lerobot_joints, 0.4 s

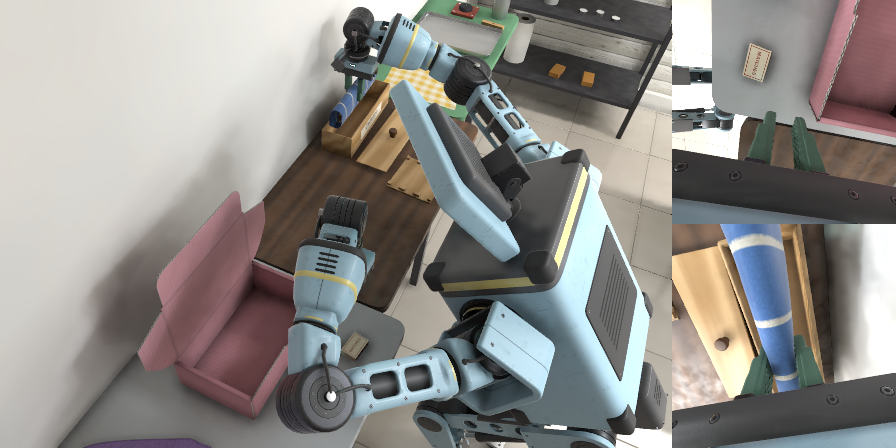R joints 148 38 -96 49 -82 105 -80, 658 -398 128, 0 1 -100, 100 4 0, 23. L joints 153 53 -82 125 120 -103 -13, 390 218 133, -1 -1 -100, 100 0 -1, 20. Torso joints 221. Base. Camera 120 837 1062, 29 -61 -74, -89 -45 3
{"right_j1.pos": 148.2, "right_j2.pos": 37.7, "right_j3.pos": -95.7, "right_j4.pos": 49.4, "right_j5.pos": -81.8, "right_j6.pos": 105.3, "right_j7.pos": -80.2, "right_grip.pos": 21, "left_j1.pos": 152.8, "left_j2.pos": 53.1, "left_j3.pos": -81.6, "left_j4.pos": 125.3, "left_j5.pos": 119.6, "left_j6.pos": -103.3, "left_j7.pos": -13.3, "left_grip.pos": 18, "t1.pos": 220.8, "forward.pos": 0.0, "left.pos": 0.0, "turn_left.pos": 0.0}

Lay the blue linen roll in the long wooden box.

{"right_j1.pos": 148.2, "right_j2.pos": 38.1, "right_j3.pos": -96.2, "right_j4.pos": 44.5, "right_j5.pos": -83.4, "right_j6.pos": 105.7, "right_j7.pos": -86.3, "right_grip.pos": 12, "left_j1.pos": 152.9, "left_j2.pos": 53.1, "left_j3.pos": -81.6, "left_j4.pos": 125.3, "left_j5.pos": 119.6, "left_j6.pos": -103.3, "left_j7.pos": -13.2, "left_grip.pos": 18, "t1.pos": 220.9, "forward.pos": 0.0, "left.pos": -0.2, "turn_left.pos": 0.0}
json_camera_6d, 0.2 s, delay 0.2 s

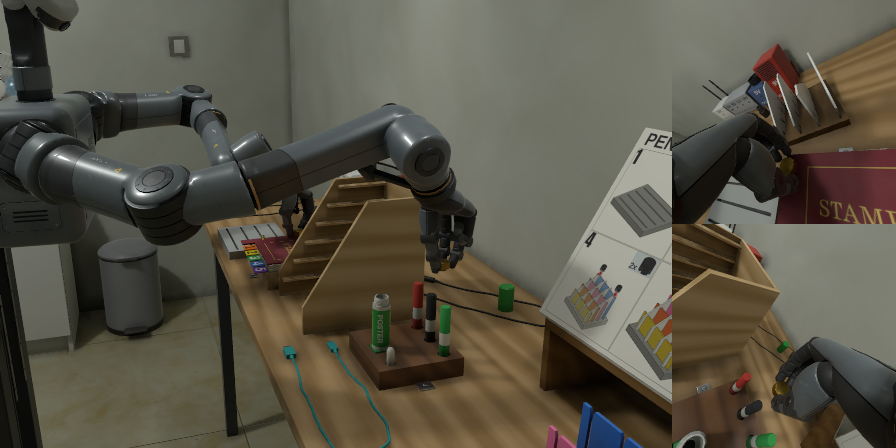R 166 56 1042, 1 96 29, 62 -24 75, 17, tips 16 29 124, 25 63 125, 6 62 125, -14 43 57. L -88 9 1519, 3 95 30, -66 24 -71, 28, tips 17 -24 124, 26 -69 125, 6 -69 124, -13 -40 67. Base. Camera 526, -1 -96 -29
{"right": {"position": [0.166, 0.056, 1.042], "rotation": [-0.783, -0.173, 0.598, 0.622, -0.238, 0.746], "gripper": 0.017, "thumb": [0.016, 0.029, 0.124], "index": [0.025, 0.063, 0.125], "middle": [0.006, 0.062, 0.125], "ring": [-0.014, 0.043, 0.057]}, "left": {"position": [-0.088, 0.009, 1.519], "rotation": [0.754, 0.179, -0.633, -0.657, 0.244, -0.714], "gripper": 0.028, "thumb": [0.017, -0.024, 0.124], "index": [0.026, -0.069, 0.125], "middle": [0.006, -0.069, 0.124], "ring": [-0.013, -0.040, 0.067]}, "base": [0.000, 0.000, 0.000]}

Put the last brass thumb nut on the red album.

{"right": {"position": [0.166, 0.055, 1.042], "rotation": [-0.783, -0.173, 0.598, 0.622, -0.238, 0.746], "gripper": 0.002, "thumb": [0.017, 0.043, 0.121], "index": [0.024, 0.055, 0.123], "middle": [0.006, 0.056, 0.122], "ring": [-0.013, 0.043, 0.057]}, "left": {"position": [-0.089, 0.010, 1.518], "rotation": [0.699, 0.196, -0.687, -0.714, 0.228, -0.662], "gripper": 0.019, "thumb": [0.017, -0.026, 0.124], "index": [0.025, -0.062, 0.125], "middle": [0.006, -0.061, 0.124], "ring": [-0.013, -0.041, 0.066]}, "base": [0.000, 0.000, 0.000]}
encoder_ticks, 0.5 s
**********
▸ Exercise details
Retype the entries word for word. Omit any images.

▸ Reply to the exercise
lerobot_joints, 0.4 s

R joints 148 38 -96 49 -82 105 -80, 658 -398 128, 0 1 -100, 100 4 0, 23. L joints 153 53 -82 125 120 -103 -13, 390 218 133, -1 -1 -100, 100 0 -1, 20. Torso joints 221. Base. Camera 120 837 1062, 29 -61 -74, -89 -45 3
{"right_j1.pos": 148.2, "right_j2.pos": 37.7, "right_j3.pos": -95.7, "right_j4.pos": 49.4, "right_j5.pos": -81.8, "right_j6.pos": 105.3, "right_j7.pos": -80.2, "right_grip.pos": 21, "left_j1.pos": 152.8, "left_j2.pos": 53.1, "left_j3.pos": -81.6, "left_j4.pos": 125.3, "left_j5.pos": 119.6, "left_j6.pos": -103.3, "left_j7.pos": -13.3, "left_grip.pos": 18, "t1.pos": 220.8, "forward.pos": 0.0, "left.pos": 0.0, "turn_left.pos": 0.0}

Lay the blue linen roll in the long wooden box.

{"right_j1.pos": 148.2, "right_j2.pos": 38.1, "right_j3.pos": -96.2, "right_j4.pos": 44.5, "right_j5.pos": -83.4, "right_j6.pos": 105.7, "right_j7.pos": -86.3, "right_grip.pos": 12, "left_j1.pos": 152.9, "left_j2.pos": 53.1, "left_j3.pos": -81.6, "left_j4.pos": 125.3, "left_j5.pos": 119.6, "left_j6.pos": -103.3, "left_j7.pos": -13.2, "left_grip.pos": 18, "t1.pos": 220.9, "forward.pos": 0.0, "left.pos": -0.2, "turn_left.pos": 0.0}
json_camera_6d, 0.2 s, delay 0.2 s

R 166 56 1042, 1 96 29, 62 -24 75, 17, tips 16 29 124, 25 63 125, 6 62 125, -14 43 57. L -88 9 1519, 3 95 30, -66 24 -71, 28, tips 17 -24 124, 26 -69 125, 6 -69 124, -13 -40 67. Base. Camera 526, -1 -96 -29
{"right": {"position": [0.166, 0.056, 1.042], "rotation": [-0.783, -0.173, 0.598, 0.622, -0.238, 0.746], "gripper": 0.017, "thumb": [0.016, 0.029, 0.124], "index": [0.025, 0.063, 0.125], "middle": [0.006, 0.062, 0.125], "ring": [-0.014, 0.043, 0.057]}, "left": {"position": [-0.088, 0.009, 1.519], "rotation": [0.754, 0.179, -0.633, -0.657, 0.244, -0.714], "gripper": 0.028, "thumb": [0.017, -0.024, 0.124], "index": [0.026, -0.069, 0.125], "middle": [0.006, -0.069, 0.124], "ring": [-0.013, -0.040, 0.067]}, "base": [0.000, 0.000, 0.000]}

Put the last brass thumb nut on the red album.

{"right": {"position": [0.166, 0.055, 1.042], "rotation": [-0.783, -0.173, 0.598, 0.622, -0.238, 0.746], "gripper": 0.002, "thumb": [0.017, 0.043, 0.121], "index": [0.024, 0.055, 0.123], "middle": [0.006, 0.056, 0.122], "ring": [-0.013, 0.043, 0.057]}, "left": {"position": [-0.089, 0.010, 1.518], "rotation": [0.699, 0.196, -0.687, -0.714, 0.228, -0.662], "gripper": 0.019, "thumb": [0.017, -0.026, 0.124], "index": [0.025, -0.062, 0.125], "middle": [0.006, -0.061, 0.124], "ring": [-0.013, -0.041, 0.066]}, "base": [0.000, 0.000, 0.000]}
encoder_ticks, 0.5 s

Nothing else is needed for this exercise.